Tiptree Motherboard honored by the Science Fiction Research Association
In belated news, the Science Fiction Research Association (SFRA) presented the Clareson Award for outstanding service to the Tiptree Motherboard (Karen Joy Fowler, Debbie Notkin, Ellen Klages, Jeanne Gomoll, Jeff Smith, and Pat Murphy).
From a press release:
In a ceremony in Lublin, Poland, on July 9, the Science Fiction Research Association (SFRA) presented the Motherboard of the James Tiptree, Jr. Literary Award with the 2011 Thomas D. Clareson Award for Distinguished Service. Motherboard members Karen Joy Fowler and Pat Murphy traveled to Poland to accept the award.
Named for noted science fiction scholar Thomas D. Clareson, The Clareson Award has been presented annually since 1996. Past winners have included Frederik Pohl, James Gunn, David Harwell, and Paul Kincaid.

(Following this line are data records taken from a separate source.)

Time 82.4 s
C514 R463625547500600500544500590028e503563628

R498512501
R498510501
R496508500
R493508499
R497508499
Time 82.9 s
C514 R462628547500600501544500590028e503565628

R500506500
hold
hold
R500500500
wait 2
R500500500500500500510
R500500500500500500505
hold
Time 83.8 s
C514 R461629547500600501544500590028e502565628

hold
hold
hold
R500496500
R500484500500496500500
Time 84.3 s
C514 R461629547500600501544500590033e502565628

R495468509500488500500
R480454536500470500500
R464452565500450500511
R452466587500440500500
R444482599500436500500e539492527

At the ceremony, Karen Fowler expressed the Motherboard’s appreciation, saying, “As everyone in this room knows full well, when you join a volunteer organization you’d best expect virtue to be its own reward. That’s not meant as a complaint. Pat and I have loved every minute of running the Tiptree Award. We’ve met amazing people and read amazing work and it’s all been a very good time. But we did start the award with a specific mission, to support and encourage a kind of speculative literature we worried was not being recognized, a literature very important to us. And it’s hard to see from the inside whether an impact has been made. So we are enormously surprised, gratified, and grateful that you’ve chosen to honor us with this award. It makes us hope that we are, perhaps, achieving those initial, fundamental goals.”

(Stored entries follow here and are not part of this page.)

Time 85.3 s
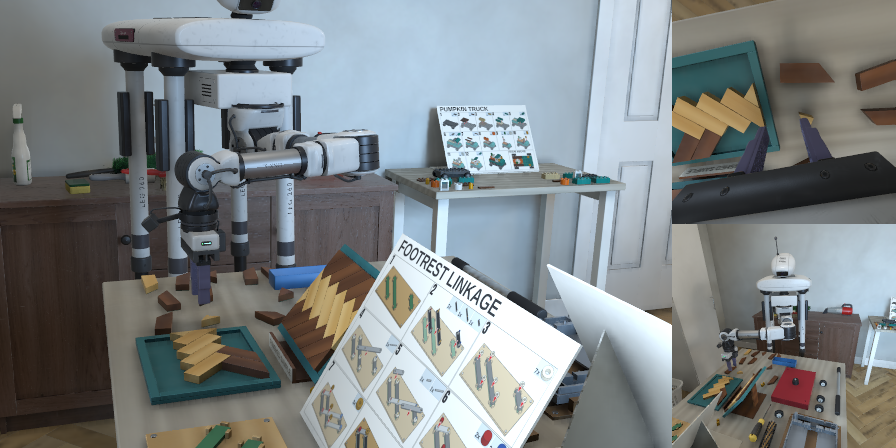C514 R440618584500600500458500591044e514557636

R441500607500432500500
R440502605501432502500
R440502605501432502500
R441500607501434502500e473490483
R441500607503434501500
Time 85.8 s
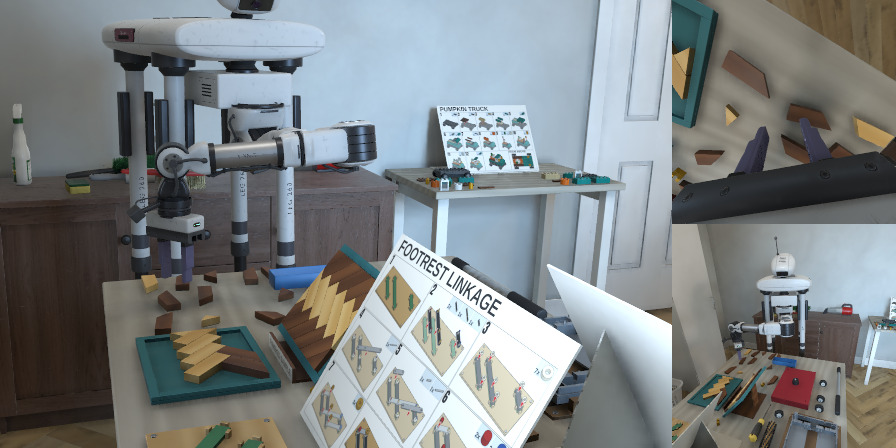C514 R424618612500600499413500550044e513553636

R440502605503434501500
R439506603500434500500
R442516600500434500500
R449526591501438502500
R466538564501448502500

From its inception in 1990, the Tiptree Award has been associated with chocolate. The first award was a typewriter made of chocolate, and all subsequent awards have included chocolate. For that reason, the SFRA presented the Tiptree Motherboard with a delicious but difficult-to-pronounce addition to the usual plaque: Plum in Chocolate or Sliwka Naceczowska w czckoladzie.Demonstrating their great will power, Karen and Pat transported the chocolate back to California, where they shared it with other Motherboard members Debbie Notkin, Jeanne Gomoll, Jeff Smith, and Ellen Klages.

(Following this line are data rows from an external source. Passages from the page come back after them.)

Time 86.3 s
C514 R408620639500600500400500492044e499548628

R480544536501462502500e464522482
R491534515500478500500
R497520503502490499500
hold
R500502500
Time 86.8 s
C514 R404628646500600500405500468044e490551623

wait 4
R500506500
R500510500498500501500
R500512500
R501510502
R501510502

The Science Fiction Research Association (SFRA) is the oldest professional organization for the study of science fiction and fantasy in all media. The SFRA promotes scholarship, teaching, and professional discourse through awards, publication, and its annual conference. The Clareson Award ceremony was part of the SFRA’s annual conference. This year’s conference was titled Dreams Not Only American, and was organized by Pawel Frelik.